Severe 2012 Solar Storm Narrowly Missed Earth. Hey, I didn’t bury the good news! If you doubt that (everything) is hanging by a slender, delicate thread, check out this press release and article from The University of Colorado, Boulder; here’s a clip: “A massive ejection of material from the sun initially traveling at over 7 million miles per hour that narrowly missed Earth last year is an event solar scientists hope will open the eyes of policymakers regarding the impacts and mitigation of severe space weather, says a University of Colorado Boulder professor. The coronal mass ejection, or CME, event was likely more powerful than the famous Carrington storm of 1859, whent he sun blasted Earth’s atmosphere hard enough twice to light up the sky from the North Pole to Central America and allowed New Englanders to read their newspapers at night by aurora light, said CU-Boulder Professor Daniel Baker. had it hit Earth, the July 2012 event likely would have created a technological disaster by short-circuiting satellites, power grids, ground communication equipment and even threatening the health of astronomers and aircraft crews, he said….”
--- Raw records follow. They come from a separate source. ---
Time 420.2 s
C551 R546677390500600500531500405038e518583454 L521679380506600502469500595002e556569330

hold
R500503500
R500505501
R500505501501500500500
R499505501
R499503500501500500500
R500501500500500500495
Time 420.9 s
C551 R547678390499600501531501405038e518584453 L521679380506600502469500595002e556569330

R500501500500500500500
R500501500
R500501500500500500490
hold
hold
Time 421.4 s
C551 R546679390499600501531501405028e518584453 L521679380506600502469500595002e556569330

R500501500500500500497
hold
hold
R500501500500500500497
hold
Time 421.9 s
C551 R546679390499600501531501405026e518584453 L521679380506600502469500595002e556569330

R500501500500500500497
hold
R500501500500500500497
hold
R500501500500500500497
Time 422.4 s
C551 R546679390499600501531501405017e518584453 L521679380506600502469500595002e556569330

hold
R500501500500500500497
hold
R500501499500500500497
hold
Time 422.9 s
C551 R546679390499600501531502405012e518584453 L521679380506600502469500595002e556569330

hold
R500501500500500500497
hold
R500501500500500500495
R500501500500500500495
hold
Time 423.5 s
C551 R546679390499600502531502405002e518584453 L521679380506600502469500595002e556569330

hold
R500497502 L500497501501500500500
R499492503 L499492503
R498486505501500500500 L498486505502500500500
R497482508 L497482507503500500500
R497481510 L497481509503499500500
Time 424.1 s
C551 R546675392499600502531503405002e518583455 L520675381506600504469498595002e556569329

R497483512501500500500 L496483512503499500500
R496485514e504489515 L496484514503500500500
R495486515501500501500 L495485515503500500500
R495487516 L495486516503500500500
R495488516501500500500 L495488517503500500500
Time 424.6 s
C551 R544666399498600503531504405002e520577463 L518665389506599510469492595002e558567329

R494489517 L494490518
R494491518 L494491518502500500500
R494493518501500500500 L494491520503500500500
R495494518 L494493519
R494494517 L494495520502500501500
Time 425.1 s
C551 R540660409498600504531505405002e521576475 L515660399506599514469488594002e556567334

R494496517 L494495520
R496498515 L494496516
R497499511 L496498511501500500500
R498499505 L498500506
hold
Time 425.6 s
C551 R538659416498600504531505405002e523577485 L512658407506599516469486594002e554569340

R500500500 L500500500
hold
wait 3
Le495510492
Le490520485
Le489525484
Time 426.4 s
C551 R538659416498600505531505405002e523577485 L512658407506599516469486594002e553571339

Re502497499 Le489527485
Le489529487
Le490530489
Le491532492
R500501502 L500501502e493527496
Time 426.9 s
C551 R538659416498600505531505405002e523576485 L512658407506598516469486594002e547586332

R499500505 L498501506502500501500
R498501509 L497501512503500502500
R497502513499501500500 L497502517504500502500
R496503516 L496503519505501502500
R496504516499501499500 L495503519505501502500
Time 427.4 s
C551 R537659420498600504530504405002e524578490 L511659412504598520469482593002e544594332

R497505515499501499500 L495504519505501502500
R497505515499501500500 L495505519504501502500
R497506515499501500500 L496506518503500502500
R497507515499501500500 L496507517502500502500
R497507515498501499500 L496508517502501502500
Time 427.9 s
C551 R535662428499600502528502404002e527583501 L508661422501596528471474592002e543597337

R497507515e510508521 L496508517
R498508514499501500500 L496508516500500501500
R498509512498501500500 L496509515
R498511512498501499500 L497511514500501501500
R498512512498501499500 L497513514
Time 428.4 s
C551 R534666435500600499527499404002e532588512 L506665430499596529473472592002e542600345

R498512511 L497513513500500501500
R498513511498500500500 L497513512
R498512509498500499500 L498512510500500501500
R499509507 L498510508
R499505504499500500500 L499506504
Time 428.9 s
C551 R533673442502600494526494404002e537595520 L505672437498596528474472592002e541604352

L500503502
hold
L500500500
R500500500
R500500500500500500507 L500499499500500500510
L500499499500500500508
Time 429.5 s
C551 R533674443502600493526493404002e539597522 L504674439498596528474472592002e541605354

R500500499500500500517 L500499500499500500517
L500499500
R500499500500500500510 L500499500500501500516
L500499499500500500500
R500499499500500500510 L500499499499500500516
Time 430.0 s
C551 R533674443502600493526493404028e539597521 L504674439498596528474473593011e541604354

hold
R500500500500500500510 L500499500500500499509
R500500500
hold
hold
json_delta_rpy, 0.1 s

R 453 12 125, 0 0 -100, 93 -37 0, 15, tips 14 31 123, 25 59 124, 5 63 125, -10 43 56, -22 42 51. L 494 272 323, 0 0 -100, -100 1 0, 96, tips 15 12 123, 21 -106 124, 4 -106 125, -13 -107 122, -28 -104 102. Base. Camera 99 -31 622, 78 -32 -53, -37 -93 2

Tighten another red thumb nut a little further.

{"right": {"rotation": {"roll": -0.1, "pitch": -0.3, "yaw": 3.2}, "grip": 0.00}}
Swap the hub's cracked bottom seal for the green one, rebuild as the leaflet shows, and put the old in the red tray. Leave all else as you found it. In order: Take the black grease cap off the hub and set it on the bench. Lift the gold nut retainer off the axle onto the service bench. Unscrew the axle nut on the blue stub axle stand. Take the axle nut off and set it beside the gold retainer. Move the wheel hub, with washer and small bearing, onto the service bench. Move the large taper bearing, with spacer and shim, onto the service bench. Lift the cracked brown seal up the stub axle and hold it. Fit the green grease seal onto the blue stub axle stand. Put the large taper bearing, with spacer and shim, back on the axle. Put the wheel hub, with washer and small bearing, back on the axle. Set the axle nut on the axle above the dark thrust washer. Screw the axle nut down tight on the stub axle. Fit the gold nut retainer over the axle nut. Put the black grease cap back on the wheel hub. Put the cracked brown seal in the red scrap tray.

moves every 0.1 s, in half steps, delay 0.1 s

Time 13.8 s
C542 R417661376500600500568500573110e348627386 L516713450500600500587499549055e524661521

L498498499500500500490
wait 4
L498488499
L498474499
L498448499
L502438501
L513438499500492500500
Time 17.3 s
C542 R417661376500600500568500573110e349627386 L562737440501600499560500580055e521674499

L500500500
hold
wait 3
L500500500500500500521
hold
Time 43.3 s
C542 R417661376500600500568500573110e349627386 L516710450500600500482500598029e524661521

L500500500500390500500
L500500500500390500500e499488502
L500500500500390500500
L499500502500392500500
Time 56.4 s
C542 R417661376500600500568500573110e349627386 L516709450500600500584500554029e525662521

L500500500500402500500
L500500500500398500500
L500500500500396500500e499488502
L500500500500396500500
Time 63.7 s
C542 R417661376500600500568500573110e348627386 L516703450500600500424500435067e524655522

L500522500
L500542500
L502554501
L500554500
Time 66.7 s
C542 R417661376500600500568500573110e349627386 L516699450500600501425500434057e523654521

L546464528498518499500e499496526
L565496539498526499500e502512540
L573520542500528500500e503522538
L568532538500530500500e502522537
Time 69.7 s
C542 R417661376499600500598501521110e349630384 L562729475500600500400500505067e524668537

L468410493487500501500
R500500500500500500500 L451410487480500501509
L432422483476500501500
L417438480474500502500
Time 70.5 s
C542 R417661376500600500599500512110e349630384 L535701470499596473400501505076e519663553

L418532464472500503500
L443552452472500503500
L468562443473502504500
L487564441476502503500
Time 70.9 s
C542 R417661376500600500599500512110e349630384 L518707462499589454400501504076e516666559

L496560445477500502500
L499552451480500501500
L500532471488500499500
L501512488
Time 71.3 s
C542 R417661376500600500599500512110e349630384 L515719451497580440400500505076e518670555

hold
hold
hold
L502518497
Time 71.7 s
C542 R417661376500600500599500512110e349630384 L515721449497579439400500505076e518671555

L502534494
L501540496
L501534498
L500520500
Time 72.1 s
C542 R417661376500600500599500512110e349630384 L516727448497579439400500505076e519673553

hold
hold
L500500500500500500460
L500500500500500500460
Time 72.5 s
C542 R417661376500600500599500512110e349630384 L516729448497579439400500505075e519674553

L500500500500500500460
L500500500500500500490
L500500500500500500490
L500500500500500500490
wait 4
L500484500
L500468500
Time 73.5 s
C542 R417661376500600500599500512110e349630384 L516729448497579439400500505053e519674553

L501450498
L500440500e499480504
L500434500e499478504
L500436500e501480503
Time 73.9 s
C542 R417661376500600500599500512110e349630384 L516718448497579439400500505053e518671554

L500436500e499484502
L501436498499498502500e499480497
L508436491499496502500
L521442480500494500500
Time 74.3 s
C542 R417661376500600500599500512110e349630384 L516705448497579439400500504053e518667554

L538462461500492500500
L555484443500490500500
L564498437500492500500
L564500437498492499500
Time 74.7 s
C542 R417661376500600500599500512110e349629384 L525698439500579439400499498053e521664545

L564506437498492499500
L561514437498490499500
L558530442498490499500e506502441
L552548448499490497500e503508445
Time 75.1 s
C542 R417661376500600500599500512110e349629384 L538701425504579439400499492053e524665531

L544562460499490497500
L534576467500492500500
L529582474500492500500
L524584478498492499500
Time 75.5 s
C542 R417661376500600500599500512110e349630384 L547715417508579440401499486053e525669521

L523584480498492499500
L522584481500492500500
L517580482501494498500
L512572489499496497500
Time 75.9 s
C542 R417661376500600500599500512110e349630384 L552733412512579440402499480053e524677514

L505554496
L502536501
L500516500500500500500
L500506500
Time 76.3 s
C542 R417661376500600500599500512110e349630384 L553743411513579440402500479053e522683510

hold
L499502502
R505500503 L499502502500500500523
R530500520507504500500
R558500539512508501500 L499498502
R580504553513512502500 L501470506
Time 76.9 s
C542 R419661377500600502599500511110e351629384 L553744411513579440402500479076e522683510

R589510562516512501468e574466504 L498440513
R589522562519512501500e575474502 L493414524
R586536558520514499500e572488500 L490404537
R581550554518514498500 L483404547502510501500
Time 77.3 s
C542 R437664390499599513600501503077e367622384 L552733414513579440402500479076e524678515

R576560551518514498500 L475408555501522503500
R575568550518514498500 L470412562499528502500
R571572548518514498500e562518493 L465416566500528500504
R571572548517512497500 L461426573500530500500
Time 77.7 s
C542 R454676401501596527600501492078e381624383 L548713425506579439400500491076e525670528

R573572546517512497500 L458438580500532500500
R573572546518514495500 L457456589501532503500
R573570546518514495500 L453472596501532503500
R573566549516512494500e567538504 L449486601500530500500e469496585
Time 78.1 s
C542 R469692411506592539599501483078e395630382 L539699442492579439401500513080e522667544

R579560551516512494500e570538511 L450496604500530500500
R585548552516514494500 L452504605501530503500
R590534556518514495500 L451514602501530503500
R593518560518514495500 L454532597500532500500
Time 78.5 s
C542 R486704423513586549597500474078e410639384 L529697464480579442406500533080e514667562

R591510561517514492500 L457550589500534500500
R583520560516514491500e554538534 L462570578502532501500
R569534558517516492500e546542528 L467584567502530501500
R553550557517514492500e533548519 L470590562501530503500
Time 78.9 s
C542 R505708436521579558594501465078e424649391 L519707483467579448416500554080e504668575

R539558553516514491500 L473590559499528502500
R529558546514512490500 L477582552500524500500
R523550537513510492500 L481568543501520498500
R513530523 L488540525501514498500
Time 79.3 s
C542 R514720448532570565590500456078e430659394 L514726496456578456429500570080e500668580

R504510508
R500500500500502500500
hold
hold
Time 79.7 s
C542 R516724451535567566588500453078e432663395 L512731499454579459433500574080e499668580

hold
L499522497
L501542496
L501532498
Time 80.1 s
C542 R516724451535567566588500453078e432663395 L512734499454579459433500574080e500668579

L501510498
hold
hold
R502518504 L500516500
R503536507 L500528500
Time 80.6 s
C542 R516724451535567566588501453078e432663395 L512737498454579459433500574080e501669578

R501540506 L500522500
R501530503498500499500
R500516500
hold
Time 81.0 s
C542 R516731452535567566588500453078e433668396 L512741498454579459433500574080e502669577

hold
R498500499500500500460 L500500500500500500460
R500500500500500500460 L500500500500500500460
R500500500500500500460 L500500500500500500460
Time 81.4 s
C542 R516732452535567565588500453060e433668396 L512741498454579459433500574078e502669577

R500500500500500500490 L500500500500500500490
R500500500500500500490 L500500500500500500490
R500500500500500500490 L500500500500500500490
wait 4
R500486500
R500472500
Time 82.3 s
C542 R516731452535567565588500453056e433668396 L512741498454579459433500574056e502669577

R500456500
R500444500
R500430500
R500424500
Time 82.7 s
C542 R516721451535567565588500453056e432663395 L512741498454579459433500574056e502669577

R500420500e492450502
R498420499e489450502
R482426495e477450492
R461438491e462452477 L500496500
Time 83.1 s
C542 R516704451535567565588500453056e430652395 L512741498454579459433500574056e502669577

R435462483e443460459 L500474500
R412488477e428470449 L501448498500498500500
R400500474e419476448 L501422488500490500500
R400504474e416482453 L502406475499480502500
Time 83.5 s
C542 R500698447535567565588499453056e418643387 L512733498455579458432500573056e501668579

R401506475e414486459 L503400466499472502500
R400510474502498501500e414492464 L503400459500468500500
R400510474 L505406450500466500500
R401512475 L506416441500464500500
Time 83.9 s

Coldest Temperature Ever Recorded On Earth In Antarctica: -94.7C (-135.8F). The Guardian has details; here’s an excerpt: “Newly analysed NASA satellite data from eastAntarctica shows Earth has set a new record for coldest temperature ever recorded: -94.7C (-135.8F). It happened in August 2010 when it hit -94.7C (-135.8F). Then on 31 July of this year, it came close again: -92.9C (-135.3F). The old record had been -89.2C (-128.6F). Ice scientist Ted Scambos at the National Snow and Ice Data Centre announced the cold facts at the American Geophysical Union scientific meeting in San Francisco on Monday...”
Photo credit above: “NASA satellite data revealed that Earth set a new record for coldest temperature recorded in east Antarctica.” Photograph: Atsuhiro Muto/AP.